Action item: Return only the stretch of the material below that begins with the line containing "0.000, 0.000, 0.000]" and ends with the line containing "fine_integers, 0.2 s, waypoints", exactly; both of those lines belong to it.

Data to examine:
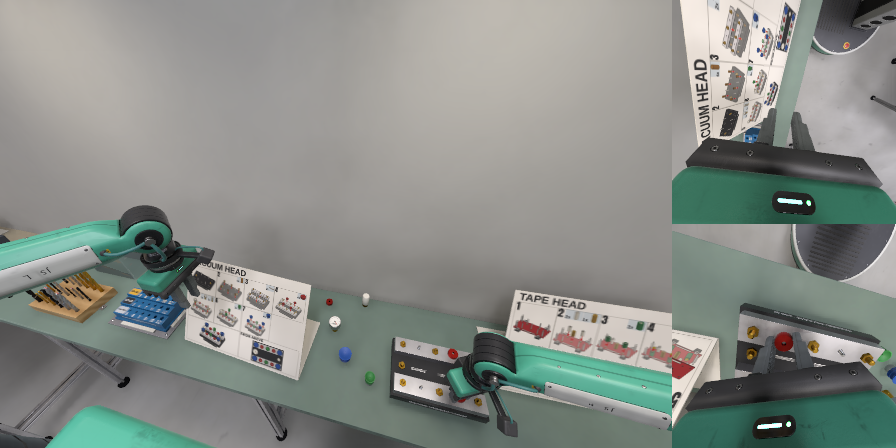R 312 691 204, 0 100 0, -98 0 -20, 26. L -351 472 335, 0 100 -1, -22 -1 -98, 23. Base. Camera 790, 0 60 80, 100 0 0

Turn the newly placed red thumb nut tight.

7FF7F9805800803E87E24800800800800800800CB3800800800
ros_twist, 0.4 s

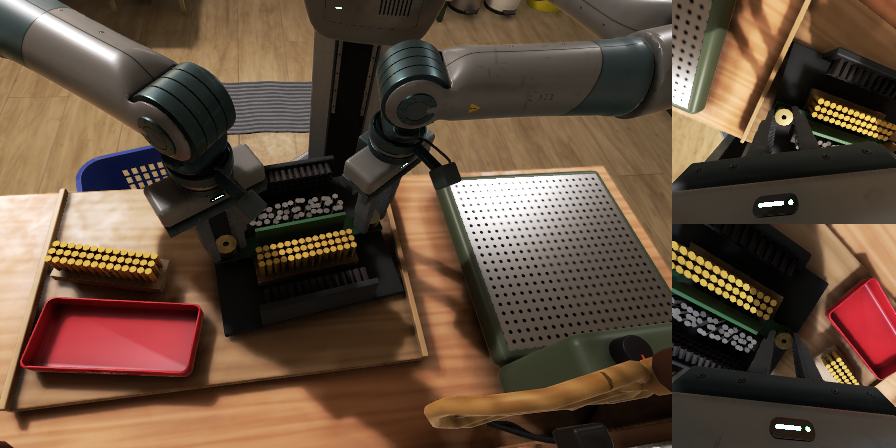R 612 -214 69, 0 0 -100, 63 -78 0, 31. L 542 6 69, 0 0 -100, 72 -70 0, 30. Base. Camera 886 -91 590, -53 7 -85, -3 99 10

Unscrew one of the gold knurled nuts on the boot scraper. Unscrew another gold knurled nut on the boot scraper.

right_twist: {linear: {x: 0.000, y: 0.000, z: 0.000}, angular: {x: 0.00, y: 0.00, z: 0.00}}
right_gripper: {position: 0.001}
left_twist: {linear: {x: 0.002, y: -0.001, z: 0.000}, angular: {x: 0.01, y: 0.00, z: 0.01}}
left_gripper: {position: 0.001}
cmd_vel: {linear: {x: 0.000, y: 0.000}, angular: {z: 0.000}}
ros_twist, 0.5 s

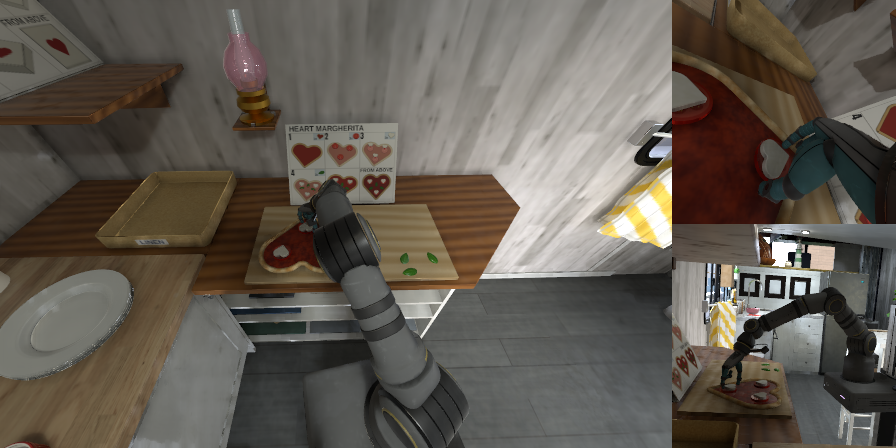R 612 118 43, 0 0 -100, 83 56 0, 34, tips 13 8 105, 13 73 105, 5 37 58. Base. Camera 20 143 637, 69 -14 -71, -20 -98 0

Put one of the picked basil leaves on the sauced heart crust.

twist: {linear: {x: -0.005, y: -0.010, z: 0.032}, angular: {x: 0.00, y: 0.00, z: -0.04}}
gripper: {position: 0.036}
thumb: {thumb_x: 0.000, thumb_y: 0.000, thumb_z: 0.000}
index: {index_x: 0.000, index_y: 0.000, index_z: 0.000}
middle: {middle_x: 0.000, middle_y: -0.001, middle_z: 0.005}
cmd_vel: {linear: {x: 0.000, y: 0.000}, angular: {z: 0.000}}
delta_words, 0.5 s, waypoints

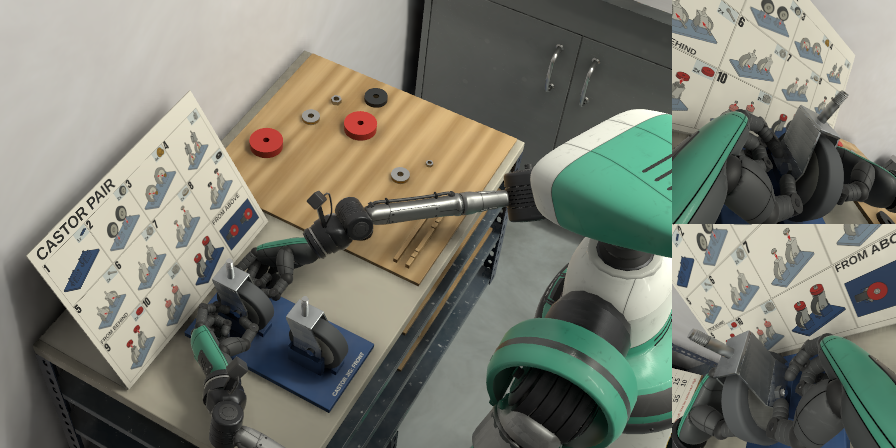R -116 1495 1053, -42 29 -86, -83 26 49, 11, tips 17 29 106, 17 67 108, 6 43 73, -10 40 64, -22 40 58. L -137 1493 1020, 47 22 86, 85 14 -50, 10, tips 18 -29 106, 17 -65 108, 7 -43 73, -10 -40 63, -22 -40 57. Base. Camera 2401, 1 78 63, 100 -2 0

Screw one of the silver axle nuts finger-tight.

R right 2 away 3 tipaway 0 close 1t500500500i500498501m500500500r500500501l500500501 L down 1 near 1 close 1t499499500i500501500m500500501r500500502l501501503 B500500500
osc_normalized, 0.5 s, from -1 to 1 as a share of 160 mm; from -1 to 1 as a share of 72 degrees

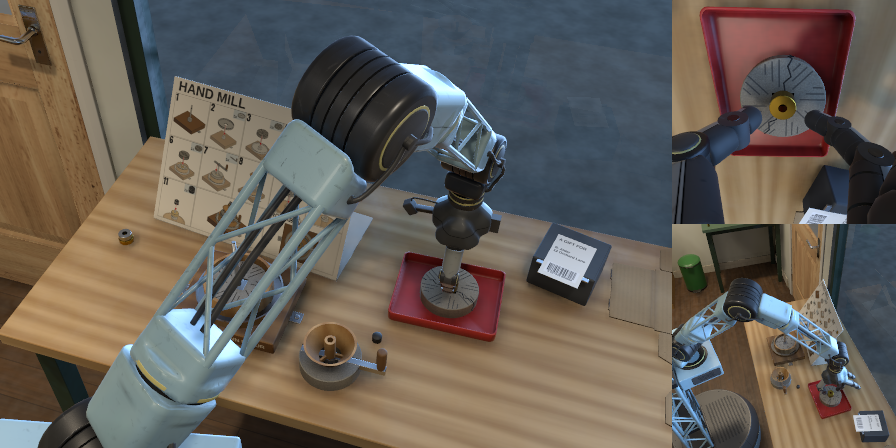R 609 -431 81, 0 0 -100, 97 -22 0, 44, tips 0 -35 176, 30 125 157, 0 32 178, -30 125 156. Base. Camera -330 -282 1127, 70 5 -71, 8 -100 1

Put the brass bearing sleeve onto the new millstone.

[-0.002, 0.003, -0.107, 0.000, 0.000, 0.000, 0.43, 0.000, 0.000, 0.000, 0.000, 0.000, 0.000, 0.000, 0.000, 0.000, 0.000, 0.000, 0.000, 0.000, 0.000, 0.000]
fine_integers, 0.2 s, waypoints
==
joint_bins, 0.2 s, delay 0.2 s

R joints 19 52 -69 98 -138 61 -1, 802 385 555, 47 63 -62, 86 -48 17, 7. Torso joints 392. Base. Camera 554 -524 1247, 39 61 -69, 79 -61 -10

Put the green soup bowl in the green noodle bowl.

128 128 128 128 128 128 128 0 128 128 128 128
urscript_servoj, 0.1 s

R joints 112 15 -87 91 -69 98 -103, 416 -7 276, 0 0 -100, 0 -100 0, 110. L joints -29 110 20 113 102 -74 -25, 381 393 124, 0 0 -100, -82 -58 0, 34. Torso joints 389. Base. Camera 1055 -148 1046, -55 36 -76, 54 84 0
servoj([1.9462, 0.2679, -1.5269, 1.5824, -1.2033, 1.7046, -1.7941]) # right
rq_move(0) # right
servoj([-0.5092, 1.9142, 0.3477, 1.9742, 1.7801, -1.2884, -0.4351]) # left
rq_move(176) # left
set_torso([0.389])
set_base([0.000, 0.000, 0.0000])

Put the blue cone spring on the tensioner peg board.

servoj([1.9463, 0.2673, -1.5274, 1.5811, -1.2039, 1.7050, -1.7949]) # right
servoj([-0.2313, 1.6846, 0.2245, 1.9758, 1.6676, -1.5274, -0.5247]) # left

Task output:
[-0.002, 0.003, -0.107, 0.000, 0.000, 0.000, 0.43, 0.000, 0.000, 0.000, 0.000, 0.000, 0.000, 0.000, 0.000, 0.000, 0.000, 0.000, 0.000, 0.000, 0.000, 0.000]
fine_integers, 0.2 s, waypoints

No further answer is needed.